Ce délai court à compter de la date à laquelle la caisse dispose de la déclaration de la maladie professionnelle intégrant le certificat médical initial mentionné à l'article L. 461-5 et à laquelle le médecin-conseil dispose du résultat des examens médicaux complémentaires le cas échéant prévus par les tableaux de maladies professionnelles.
La caisse adresse un double de la déclaration de maladie professionnelle intégrant le certificat médical initial à l'employeur auquel la décision est susceptible de faire grief par tout moyen conférant date certaine à sa réception ainsi qu'au médecin du travail compétent.

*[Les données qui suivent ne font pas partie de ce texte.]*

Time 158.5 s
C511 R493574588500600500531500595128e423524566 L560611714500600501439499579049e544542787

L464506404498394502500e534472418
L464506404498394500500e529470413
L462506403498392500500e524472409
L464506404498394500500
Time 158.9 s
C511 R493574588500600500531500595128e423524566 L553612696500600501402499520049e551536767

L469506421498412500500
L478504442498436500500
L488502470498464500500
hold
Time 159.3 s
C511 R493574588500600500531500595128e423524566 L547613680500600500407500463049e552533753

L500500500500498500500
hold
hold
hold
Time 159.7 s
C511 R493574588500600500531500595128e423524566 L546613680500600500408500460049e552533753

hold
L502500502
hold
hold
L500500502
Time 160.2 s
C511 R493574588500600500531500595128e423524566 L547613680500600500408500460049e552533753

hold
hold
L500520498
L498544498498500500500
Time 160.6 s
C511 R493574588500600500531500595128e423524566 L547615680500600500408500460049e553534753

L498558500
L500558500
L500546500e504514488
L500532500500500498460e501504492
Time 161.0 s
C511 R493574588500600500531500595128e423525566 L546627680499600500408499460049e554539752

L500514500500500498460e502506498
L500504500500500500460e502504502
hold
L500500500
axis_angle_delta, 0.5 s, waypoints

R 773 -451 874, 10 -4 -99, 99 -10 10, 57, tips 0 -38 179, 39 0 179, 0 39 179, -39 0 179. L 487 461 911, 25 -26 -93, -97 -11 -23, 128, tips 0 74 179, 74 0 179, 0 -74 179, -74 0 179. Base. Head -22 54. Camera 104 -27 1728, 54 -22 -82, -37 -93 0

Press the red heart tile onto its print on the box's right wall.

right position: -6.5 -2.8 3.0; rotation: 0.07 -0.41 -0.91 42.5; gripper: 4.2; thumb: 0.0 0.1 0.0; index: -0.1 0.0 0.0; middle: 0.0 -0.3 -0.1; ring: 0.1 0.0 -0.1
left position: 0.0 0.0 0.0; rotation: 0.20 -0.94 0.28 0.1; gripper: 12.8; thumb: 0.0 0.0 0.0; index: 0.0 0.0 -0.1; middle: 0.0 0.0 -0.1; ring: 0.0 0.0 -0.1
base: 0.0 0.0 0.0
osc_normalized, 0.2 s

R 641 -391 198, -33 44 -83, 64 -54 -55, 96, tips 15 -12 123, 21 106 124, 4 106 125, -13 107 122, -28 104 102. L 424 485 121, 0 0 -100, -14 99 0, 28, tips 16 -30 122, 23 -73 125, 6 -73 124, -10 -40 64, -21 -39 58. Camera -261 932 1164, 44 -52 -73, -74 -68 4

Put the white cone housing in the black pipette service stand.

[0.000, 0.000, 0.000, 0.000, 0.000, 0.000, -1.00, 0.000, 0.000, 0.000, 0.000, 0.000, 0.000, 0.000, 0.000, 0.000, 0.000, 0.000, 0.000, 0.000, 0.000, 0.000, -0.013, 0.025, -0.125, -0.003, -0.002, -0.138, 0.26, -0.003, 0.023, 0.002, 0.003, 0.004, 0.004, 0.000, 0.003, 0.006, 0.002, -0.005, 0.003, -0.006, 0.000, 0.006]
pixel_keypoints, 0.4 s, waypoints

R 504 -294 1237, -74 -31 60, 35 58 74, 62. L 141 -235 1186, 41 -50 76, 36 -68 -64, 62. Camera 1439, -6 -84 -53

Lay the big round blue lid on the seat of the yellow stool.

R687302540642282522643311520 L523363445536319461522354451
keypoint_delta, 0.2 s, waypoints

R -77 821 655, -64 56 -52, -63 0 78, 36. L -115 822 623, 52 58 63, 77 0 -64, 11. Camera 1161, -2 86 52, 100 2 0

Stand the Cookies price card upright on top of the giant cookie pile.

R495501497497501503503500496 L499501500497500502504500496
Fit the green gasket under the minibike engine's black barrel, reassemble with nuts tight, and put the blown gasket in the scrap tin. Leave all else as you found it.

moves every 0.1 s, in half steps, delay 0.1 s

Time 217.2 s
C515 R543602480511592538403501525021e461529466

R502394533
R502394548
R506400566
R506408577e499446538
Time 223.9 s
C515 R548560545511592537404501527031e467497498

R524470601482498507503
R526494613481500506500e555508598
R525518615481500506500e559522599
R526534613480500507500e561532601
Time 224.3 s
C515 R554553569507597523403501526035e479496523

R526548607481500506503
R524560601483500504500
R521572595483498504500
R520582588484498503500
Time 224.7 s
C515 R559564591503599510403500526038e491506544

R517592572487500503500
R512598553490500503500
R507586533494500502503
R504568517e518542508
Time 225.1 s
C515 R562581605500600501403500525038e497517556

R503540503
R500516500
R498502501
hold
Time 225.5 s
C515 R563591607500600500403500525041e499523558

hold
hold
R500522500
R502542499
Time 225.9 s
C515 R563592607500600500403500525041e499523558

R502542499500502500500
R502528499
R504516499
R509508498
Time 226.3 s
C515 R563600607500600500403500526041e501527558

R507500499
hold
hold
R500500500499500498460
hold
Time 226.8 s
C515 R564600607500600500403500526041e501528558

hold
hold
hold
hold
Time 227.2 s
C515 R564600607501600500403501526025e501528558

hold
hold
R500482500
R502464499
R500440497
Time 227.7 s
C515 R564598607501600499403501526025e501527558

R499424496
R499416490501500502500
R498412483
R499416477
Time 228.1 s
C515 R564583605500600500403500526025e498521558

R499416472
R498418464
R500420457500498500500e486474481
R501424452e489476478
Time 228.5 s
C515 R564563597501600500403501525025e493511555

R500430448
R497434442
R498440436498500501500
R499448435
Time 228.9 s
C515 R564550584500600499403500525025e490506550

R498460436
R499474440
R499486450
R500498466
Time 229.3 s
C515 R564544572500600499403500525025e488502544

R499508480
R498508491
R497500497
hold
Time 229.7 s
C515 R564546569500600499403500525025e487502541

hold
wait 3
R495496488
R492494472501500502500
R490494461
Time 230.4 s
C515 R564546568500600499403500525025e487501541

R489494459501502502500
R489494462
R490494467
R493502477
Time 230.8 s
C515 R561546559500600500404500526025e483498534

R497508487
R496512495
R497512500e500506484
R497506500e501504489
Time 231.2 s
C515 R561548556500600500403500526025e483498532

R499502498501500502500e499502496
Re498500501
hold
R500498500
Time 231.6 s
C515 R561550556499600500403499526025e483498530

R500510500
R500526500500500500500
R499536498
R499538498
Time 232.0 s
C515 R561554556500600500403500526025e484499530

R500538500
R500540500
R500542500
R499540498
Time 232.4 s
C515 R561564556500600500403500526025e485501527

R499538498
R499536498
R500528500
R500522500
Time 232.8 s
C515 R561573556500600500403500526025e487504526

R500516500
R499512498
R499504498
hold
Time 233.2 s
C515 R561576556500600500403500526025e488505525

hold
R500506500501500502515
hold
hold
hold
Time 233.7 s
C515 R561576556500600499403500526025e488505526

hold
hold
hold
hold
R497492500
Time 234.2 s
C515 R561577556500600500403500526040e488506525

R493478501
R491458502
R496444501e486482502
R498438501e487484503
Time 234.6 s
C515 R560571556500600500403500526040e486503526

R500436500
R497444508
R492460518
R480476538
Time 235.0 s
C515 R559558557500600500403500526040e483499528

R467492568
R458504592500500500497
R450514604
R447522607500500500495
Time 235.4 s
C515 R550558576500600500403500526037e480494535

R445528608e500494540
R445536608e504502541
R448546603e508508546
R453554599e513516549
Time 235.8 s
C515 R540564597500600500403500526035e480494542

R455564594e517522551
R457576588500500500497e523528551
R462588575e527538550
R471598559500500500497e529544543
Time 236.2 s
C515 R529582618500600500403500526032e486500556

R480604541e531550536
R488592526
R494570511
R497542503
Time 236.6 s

II.-La caisse engage des investigations et, dans ce cadre, elle adresse, par tout moyen conférant date certaine à sa réception, un questionnaire à la victime ou à ses représentants ainsi qu'à l'employeur auquel la décision est susceptible de faire grief. Le questionnaire est retourné dans un délai de trente jours francs à compter de sa date de réception. La caisse peut en outre recourir à une enquête complémentaire.
La caisse peut également, dans les mêmes conditions, interroger tout employeur ainsi que tout médecin du travail de la victime.
La caisse informe la victime ou ses représentants ainsi que l'employeur de la date d'expiration du délai de cent-vingt jours francs prévu au premier alinéa du I lors de l'envoi du questionnaire ou, le cas échéant, lors de l'ouverture de l'enquête.
III.-A l'issue de ses investigations et au plus tard cent jours francs à compter de la date mentionnée au deuxième alinéa du I, la caisse met le dossier prévu à l'article R. 441-14 à disposition de la victime ou de ses représentants ainsi qu'à celle de l'employeur auquel la décision est susceptible de faire grief.
La victime ou ses représentants et l'employeur disposent d'un délai de dix jours francs pour le consulter et faire connaître leurs observations, qui sont annexées au dossier. Au terme de ce délai, la victime ou ses représentants et l'employeur peuvent consulter le dossier sans formuler d'observations.
La caisse informe la victime ou ses représentants et l'employeur des dates d'ouverture et de clôture de la période au cours de laquelle ils peuvent consulter le dossier ainsi que de celle au cours de laquelle ils peuvent formuler des observations, par tout moyen conférant date certaine à la réception de cette information et au plus tard dix jours francs avant le début de la période de consultation ».
Les dispositions du code de la sécurité sociale ne fixent aucun délai à la Caisse pour informer l’employeur de la déclaration de maladie professionnelle et lui adresser le questionnaire. L’employeur ne démontre par ailleurs aucun grief tiré de son information qu’il estime tardive quant à la réception d’une déclaration de maladie professionnelle.
Le défaut du respect de 120 jours n’est sanctionné par aucun texte, les délais prévus par le code étant informatifs.
Seul le défaut du respect de la phase contradictoire est sanctionné par l’inopposabilité.
Par courrier du 9 mars 2022 reçu par la société [4] le 14 mars 2022, la CPAM a informé cette dernière des phases de la procédure d’instruction.
D’une part, il est constant que l’employeur a bien eu au moins 30 jours comme annoncé par le courrier précité pour constituer sa partie du dossier, soit un délai suffisant.
D’autre part, la phase contradictoire de consultation de l’entier dossier pour émettre des observations du 27 mai 2022 au 7 juin 2022 a bien été respectée et a duré au moins 10 jours.
Par conséquent, ce moyen sera écarté.